Pi to Pi: Two-Way Agent Orchestration — Deep Dive
Overview
IndyDevDan presents a peer-to-peer agent communication system for the Pi coding agent harness. Unlike traditional orchestrator-worker hierarchies, this system enables flat, bidirectional communication between agents — across devices and models. The video covers the philosophy of flat information hierarchies, two real-world demos (production DB debugging with PII safety, and feature-parity skill building), the four-tool implementation, and pros/cons analysis.
1 The Pitch — Why Two-Way Agent Communication? ▶ 0:00
Opens with the escalation: what's better than one GPT 5.5 Pi agent? Two that actually work together. What about three with unique models? Four agents where none is the orchestrator — they're equals, co-workers.
The key insight: giving agents a true two-way communication channel creates a flat hierarchy where the best information wins and the best ideas win. This is 'Pi to Pi' — peer-to-peer agent communication.
2 Demo 1 — Production DB Debugging with PII Safety ▶ 1:27
Real-world scenario: Pro-tier users getting locked out of pro features in a production database on a Mac Mini.
Setup
- Production agent (Mac Mini) — gatekeeper with PII constraints, understands the system, will not expose personal identifiable information
- Developer agent (M5 MacBook Pro) — needs to reproduce the issue locally
Communication Flow
- Dev agent sees the prod agent on the network
- Sends a message/prompt, gets a message ID
- Can await the response
- Prod agent works with all redactions applied
- They iterate back and forth — not as sub-agents or workers, but as a team
Result: PII-safe reproduction of the production bug on the dev machine. The prod agent transferred a redacted slice of the database, dev agent set up local repro. Both agents verified the work.
3 The Problem with Current Agent Communication ▶ 4:59
Current landscape of agent communication patterns:
- Sub-agent delegation — great start but one-directional (top-down)
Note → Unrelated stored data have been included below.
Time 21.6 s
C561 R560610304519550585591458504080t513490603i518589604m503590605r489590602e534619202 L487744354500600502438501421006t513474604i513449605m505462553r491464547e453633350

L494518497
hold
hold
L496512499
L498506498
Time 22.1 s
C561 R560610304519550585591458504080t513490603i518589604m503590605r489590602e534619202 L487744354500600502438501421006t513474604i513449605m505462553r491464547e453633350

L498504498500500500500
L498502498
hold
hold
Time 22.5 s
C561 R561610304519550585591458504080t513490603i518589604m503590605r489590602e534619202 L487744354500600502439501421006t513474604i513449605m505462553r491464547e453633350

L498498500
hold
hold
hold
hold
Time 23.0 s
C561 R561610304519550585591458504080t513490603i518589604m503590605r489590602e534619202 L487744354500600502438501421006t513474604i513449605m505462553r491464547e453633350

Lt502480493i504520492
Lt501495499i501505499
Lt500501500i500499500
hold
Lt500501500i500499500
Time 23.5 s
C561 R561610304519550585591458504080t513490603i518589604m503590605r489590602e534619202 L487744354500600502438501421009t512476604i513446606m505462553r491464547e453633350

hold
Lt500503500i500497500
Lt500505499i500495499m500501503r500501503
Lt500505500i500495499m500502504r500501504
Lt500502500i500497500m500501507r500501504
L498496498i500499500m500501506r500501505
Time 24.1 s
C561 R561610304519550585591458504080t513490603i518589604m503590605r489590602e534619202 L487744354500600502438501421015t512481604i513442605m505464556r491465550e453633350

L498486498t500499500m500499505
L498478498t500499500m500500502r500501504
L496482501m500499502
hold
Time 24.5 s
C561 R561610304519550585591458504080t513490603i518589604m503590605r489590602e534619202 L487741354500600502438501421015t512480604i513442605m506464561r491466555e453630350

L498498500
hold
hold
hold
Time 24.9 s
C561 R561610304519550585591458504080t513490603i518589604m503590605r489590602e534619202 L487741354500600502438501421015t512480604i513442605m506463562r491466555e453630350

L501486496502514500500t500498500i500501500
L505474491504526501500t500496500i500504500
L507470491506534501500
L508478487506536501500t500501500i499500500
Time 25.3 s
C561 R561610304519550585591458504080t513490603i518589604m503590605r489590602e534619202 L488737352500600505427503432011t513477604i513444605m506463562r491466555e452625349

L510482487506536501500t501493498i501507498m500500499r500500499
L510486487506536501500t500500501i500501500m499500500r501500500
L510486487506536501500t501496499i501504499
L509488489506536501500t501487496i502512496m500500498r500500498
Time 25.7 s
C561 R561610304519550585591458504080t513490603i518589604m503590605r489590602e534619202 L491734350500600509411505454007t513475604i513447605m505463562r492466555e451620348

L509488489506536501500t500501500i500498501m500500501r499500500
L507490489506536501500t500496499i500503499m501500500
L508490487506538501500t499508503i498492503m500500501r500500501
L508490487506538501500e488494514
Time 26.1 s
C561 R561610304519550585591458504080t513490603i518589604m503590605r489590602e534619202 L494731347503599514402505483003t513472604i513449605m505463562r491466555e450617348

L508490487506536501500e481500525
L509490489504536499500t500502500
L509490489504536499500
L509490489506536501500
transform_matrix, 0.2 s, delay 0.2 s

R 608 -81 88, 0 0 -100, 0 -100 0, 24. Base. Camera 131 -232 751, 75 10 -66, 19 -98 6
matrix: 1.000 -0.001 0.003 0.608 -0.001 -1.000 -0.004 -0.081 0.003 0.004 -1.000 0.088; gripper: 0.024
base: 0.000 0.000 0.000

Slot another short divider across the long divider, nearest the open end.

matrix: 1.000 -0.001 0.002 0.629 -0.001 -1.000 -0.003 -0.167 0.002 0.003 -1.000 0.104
- Message queues (used by Claude Code agent teams) — one agent as broker
- Agent chains — deterministic workflow with agent nodes, powerful with code integration
The problem: in all these patterns, information travels in basically one direction. It's always top-down. Even if information comes back, it's a one-way stream, never truly bidirectional.
Solution: let agents talk to each other — prompt/response in both directions. Peer-to-peer, not orchestrator-to-worker.
4 The Philosophy — Flat Information Hierarchies ▶ 8:11
Draws parallel to organizational structures:
- Traditional companies have hierarchies where information/commands travel downstream
- Often the best information, decisions, and system awareness lives at the bottom — the engineers with boots on the ground
- Best ideas get stuck at lower levels due to lack of title/authority
- Best companies (Nvidia, startups) use flat structures where everyone can communicate directly
'Ideas die in hierarchies.'
This applies to agent systems: valuable information should win over structural position. Flat agent hierarchies mirror the best organizational patterns.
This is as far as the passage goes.